For example: If the year is 2003, then year & 3 == 0 is false. There is no way that the tests on the right side of the logical AND can make the outcome true, so nothing else gets evaluated.

By performing the 4th year test first, only the 4th year test (a simple bitwise-AND) is evaluated three-quarters (75 percent) of the time. This speeds up program execution greatly, especially since it avoids the division necessary for the 100th year test (the modulo 25 operation).

NOTE ON PARENTHESES PLACEMENT

One commenter felt parentheses were misplaced in my code and suggested the sub-expressions be regrouped around the logical AND operator (instead of around the logical OR), as follows:

if (((year & 3) == 0 && (year % 25) != 0) || (year & 15) == 0) { /* LY */ }

The above is incorrect.
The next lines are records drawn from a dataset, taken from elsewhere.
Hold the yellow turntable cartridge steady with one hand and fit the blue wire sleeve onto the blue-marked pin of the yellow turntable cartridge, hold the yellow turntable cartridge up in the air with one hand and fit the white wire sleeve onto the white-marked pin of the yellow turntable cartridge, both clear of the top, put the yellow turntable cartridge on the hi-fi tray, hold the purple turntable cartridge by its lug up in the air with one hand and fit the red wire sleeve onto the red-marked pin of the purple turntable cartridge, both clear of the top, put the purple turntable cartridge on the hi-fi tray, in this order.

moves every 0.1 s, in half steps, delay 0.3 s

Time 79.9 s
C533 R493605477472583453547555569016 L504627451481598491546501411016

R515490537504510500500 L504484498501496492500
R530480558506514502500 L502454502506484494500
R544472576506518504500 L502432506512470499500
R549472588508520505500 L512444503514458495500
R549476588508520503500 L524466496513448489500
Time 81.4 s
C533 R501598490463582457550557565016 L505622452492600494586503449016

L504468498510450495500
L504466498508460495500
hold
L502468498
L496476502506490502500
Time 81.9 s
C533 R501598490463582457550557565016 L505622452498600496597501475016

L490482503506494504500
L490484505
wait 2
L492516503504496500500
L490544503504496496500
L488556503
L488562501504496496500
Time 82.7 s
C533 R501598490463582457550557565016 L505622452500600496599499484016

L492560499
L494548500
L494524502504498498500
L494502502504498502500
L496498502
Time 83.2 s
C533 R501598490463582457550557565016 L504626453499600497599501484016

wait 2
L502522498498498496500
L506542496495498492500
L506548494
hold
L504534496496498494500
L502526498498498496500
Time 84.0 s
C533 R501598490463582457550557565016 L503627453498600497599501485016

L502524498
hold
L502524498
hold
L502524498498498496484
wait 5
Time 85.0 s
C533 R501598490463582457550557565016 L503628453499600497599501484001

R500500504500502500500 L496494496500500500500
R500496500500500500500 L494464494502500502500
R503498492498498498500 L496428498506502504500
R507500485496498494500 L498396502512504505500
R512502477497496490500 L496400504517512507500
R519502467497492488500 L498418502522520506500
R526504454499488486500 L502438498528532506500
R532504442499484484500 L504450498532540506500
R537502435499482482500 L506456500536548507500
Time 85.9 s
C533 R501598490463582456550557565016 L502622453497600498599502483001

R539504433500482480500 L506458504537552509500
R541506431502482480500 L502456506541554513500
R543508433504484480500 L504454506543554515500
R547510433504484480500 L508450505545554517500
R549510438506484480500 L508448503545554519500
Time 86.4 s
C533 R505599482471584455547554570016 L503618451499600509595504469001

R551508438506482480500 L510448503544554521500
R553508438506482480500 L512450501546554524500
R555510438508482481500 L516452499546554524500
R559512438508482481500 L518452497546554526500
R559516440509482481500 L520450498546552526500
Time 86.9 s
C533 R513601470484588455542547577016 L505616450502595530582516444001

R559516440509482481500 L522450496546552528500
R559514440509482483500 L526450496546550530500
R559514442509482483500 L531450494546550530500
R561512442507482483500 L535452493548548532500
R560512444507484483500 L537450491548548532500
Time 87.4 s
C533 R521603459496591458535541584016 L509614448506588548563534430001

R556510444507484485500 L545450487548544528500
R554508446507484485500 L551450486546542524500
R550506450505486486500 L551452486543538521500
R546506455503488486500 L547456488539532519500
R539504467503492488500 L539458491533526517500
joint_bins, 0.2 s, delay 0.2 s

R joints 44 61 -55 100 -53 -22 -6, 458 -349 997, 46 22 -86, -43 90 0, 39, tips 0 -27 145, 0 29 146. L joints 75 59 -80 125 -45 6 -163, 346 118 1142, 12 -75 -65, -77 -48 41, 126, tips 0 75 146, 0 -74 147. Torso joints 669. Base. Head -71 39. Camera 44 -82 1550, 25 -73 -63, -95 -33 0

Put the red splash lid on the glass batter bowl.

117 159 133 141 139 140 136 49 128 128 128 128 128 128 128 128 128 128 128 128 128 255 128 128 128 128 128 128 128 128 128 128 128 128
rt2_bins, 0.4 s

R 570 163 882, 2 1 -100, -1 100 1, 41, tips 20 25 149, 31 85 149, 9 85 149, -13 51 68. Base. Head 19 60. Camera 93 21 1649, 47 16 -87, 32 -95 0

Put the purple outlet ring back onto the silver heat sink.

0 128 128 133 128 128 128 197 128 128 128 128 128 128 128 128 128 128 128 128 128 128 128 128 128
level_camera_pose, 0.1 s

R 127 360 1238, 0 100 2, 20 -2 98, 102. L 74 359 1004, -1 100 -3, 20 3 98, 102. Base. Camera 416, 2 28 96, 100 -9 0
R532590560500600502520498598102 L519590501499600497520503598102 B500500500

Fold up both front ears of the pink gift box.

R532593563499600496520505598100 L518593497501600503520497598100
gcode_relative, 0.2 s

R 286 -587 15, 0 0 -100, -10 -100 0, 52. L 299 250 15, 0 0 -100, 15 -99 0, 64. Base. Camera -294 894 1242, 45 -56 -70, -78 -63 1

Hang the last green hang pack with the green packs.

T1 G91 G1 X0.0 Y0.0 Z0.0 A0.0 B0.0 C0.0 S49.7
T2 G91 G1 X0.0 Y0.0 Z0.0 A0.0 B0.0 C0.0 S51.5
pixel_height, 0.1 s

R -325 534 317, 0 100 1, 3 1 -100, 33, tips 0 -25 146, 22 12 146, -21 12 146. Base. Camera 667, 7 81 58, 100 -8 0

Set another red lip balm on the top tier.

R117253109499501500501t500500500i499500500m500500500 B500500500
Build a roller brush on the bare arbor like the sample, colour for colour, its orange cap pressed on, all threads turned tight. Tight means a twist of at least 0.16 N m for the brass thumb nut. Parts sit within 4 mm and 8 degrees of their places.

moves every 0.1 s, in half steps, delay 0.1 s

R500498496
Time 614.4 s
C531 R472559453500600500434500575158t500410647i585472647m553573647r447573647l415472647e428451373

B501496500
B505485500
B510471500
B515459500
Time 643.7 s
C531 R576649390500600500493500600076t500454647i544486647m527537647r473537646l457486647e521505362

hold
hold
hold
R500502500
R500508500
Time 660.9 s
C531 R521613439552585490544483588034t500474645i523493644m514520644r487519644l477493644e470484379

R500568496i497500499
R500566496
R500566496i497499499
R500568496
The logical AND operator has higher precedence than logical OR and will be evaluated first with or without the new parentheses. Parentheses around the logical AND arguments has no effect. This might lead one to eliminate the sub-groupings entirely:

if ((year & 3) == 0 && (year % 25) != 0 || (year & 15) == 0) { /* LY */ }

But, in both cases above, the right side of the logical OR (the 400th year test) is evaluated almost every time (i.e., years not divisible by 4 and 100). Thus, a useful optimization has been mistakenly eliminated.

The parentheses in my original code implement the most optimized solution:

if ((year & 3) == 0 && ((year % 25) != 0 || (year & 15) == 0)) { /* LY */ }

Here, the logical OR is only evaluated for years divisible by 4 (because of the short-circuit AND). The right side of the logical OR is only evaluated for years divisible by 4 and 100 (because of the short-circuit OR).

NOTE FOR C/C++ PROGRAMMERS

C/C++ programmers might feel this expression is more optimized:

if (!(year & 3) && ((year % 25) || !(year & 15))) { /* LY */ }

This is not more optimized! While the explicit == 0 and != 0 tests are removed, they become implicit and are still performed. Worse, the code is no longer valid in strongly-typed languages like C# where year & 3 evaluates to an int, but the logical AND (&&), OR (||) and NOT (!) operators require bool arguments.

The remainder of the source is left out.